И еще хотят, чтоб он был русским! "Нет, он не мог бы быть русским!" восклицает сама Елена в ответ на явившееся было сожаление, что он не русский. И действительно, таких русских не бывает, не должно и не может быть, в настоящее время по крайней мере. Не знаем, как развиваются и разовьются новые поколения, но те, которые мы видим теперь действующими, развивались вовсе не так, чтобы могли уподобиться Инсарову. На развитие каждого отдельного человека имеют влияние не только его частные отношения, но и вся общественная атмосфера, в которой суждено ему жить. Иная развивает героические тенденции, другая – мирные наклонности; иная раздражает, другая убаюкивает. Русская жизнь сложилась так хорошо, что в ней все вызывает на спокойный и мирный сон и всякий бессонный человек кажется, не без основания, беспокойным и совершенно лишним для общества. Сравните, в самом деле, обстоятельства, при которых начинается и проходит жизнь Инсарова, с обстоятельствами, встречающими жизнь каждого русского человека[*].
Болгария порабощена, она страдает под турецким игом. Мы, слава богу, никем не порабощены, мы свободны, мы – великий народ, не раз решавший своим оружием судьбы царств и народов; мы владеем другими, а нами никто не владеет...

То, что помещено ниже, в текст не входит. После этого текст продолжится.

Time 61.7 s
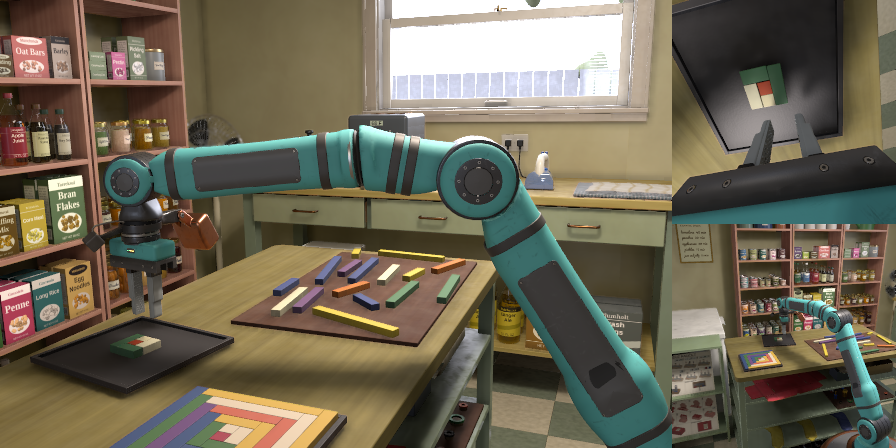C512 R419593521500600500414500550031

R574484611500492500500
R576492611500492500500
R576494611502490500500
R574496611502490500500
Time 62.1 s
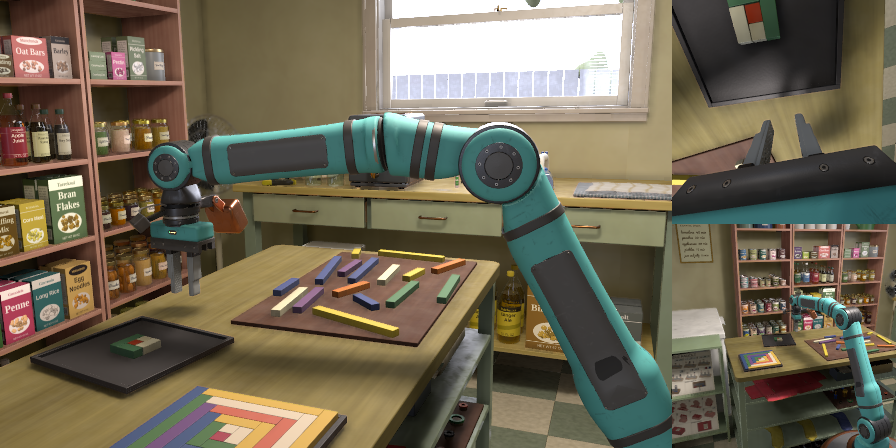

В Болгарии нет общественных прав и гарантий. Инсаров говорит Елене: "если б вы знали, какой наш край благодатный. А между тем его топчут, его терзают, у нас всё отняли, всё: наши церкви, наши права, наши земли; как стадо гоняют нас поганые турки, нас режут..." Россия, напротив того, государство благоустроенное, в ней существуют мудрые законы, охраняющие права граждан и определяющие их обязанности, в ней царствует правосудие, процветает благодетельная гласность. Церквей ни у кого не отнимают, и веры не стесняют решительно ничем, а напротив, поощряют ревность проповедников в обличении заблудших; прав и земель не только не отнимают, но еще даруют их тем, кто не имел доселе; в виде стада никого не гоняют.
"В Болгарии, – говорит Инсаров, – последний мужик, последний нищий и я – мы желаем одного и того же: у всех одна цель". Такой монотонности вовсе нет в русской жизни, в которой каждое сословие, даже каждый кружок живут своею отдельною жизнию, имеют свои особые цели и стремления, свое установленное назначение. При существующем у нас благоустройстве общественном каждому остается только упрочивать собственное благосостояние, для чего вовсе не нужно соединяться с целой нацией в одной общей идее, как это происходит в Болгарии.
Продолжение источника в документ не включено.